NEWS

Gen Con is Ground Zero for game designers

Alana Mitchelson
alana.mitchelson@indystar.com
Mike Sellers, an Indiana University-Bloomington professor and expert in game design, demonstrates his board game, “Our Town,” with players at Gen Con at the Indiana Convention Center on Friday, July 31, 2015.

Gen Con attracts more than 50,000 game enthusiasts to the Indiana Convention Center each year: For game designers, it's a huge opportunity to promote new products and a perfect testing ground for games still under development.

Dozens of gamers sat huddled around circular tables in groups of four or five Friday in the First Exposure Playtest Hall. They played games for hours and offered feedback on what worked and what could be improved.

Mike Sellers, an Indiana University-Bloomington professor with more than 20 years of experience in the game design industry, is taking on his first board game design. He has worked on video game projects, mobile and social games, and was the lead designer of "The Sims 2."
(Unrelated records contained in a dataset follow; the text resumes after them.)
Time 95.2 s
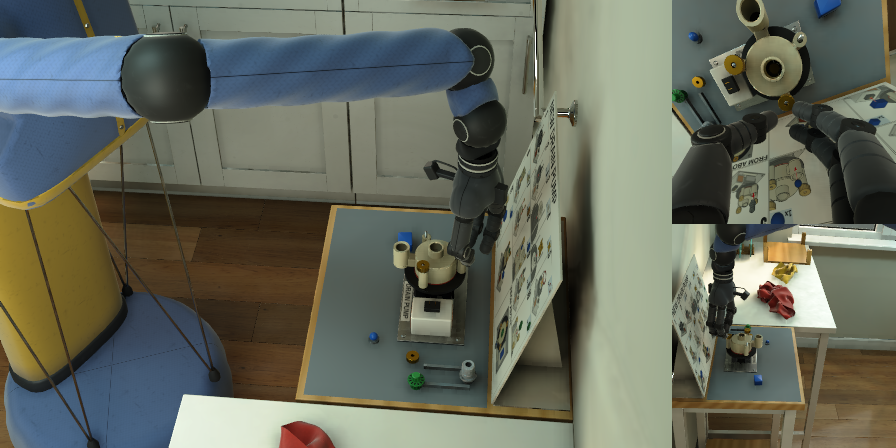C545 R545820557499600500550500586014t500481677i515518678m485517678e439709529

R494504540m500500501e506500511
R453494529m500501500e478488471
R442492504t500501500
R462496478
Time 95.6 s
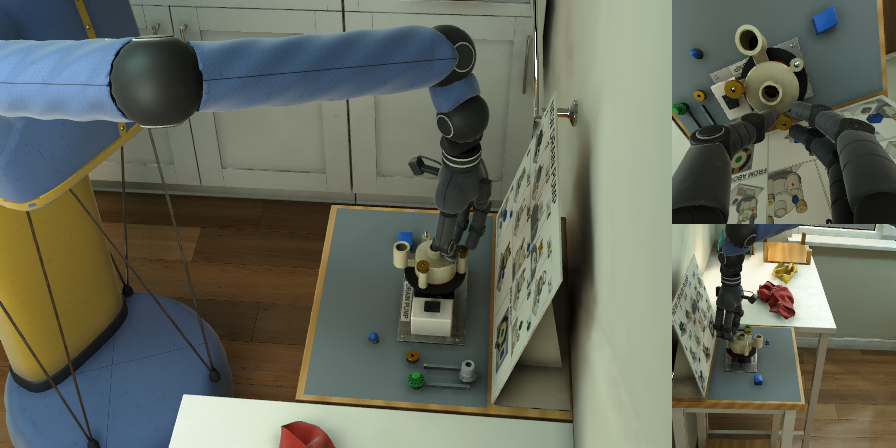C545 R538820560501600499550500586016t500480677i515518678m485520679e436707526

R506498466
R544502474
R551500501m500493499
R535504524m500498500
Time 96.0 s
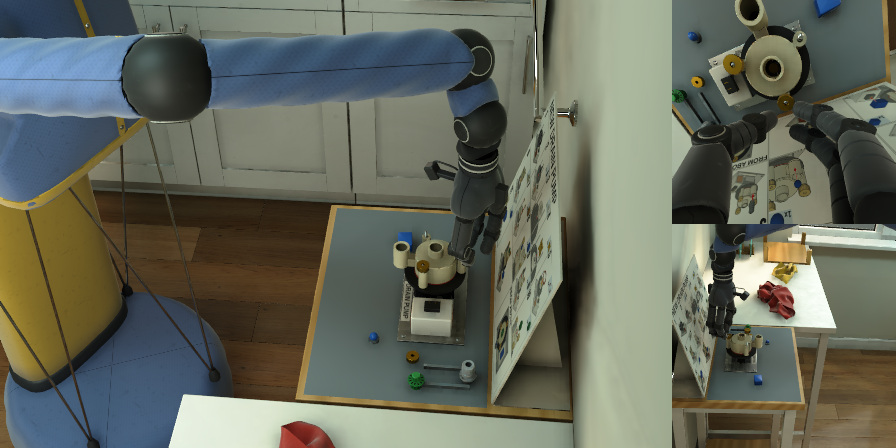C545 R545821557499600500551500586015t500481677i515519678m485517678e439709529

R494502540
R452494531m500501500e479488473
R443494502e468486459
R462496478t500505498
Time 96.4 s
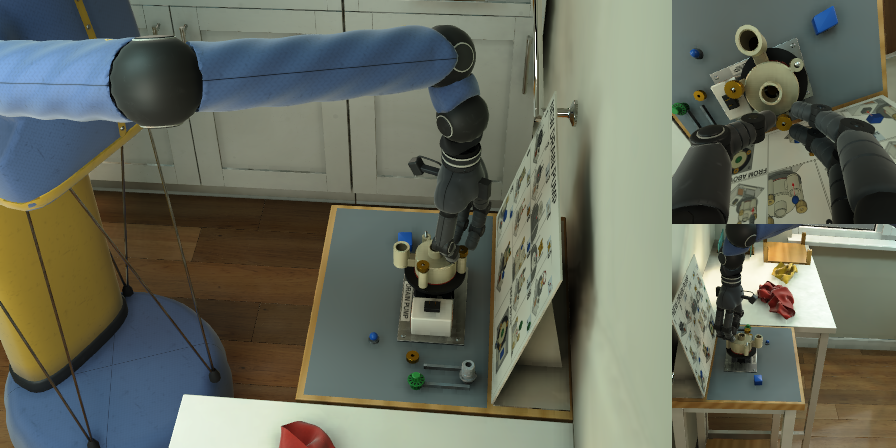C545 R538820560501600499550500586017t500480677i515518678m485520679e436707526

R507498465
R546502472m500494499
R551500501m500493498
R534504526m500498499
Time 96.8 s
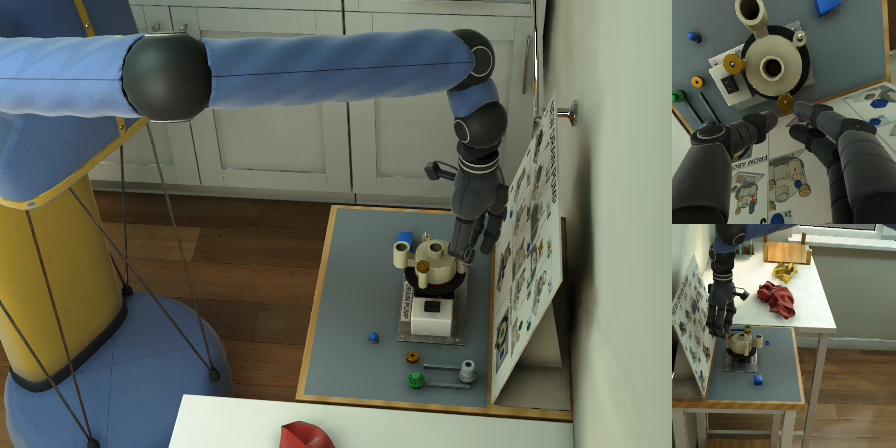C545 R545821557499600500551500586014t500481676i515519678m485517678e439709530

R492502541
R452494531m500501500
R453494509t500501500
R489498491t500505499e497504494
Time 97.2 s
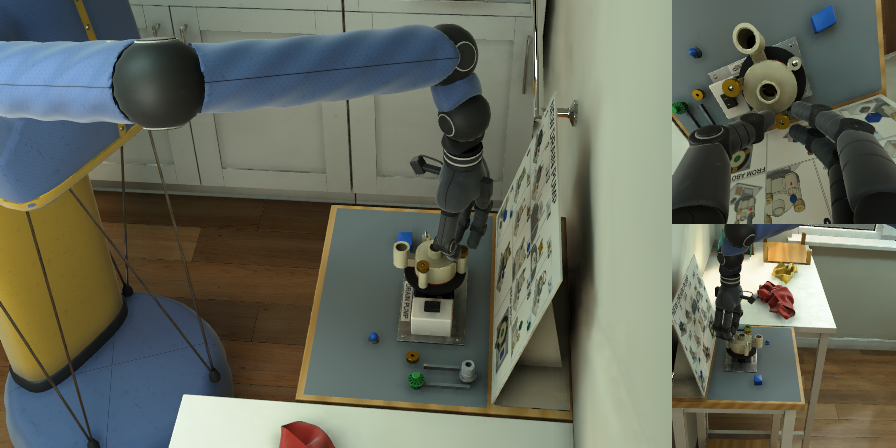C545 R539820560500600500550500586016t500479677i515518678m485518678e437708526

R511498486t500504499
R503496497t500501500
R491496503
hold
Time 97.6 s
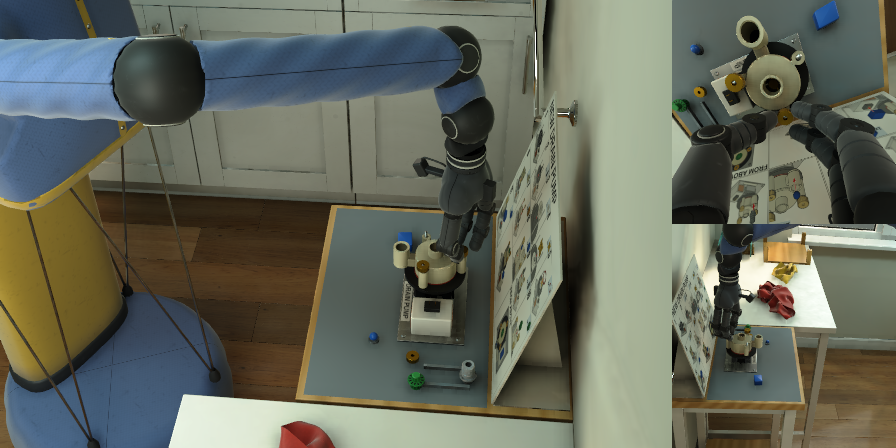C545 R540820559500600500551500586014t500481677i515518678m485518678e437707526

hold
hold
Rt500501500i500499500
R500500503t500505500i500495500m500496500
A game enthusiast at Gen Con studies a card used in Mike Sellers’ board game “Our Town.”

"I've tested the game out with family and friends, at game nights with professional designers and at smaller conventions, but nothing of this size," Sellers, a professor in game design at IU's Department of Telecommunications, said of the Gen Con event in Downtown Indianapolis.
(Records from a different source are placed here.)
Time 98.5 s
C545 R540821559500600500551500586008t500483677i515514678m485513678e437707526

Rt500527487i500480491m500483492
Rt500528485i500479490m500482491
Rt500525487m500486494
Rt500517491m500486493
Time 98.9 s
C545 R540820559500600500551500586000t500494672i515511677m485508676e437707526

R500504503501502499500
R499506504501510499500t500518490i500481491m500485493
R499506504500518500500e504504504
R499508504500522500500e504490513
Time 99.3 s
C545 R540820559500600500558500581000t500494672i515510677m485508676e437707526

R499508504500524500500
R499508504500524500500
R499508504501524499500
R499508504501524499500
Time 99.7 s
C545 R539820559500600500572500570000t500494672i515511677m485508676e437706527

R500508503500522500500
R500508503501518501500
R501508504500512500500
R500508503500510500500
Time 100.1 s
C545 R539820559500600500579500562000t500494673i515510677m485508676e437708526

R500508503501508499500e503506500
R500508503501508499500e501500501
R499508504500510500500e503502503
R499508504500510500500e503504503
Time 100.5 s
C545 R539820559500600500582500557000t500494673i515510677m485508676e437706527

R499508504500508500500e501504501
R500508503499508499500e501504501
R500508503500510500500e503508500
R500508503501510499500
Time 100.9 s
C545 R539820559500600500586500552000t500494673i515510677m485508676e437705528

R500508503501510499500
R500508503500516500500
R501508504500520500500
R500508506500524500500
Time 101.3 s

"It's a great way to self promote," he said. "The hope is that the people who test the game out will remember the game by the time it reaches the market and then they'll tell all their gaming friends about how much they enjoyed it."

Sellers' newest creative venture, "Our Town," takes lessons from early American exploration to show how towns are established. Game players vie to gain the most individual wealth, happiness and influence, which are collected throughout life events, but players must also cooperate to ensure that the town is built and that each player survives.

The game also highlights the importance of systems.

"Systems are the interconnectivity of society. It's as important in this century as literacy was in the previous century," Sellers said, "be it finding the fastest ambulance route to a hospital or calculating the shortest wait in a queue for a ride at Disneyland. And it has depth, it affects more than just the gaming industry."

Sellers plans to incorporate some of the problems he faced during the modification process of "Our Town" into his teaching about game system design at IU, where he will be working with students enrolled in the new Game Design major set to begin this fall.

If all goes well, Sellers hopes his game will be ready to promote and sell at next year's Gen Con.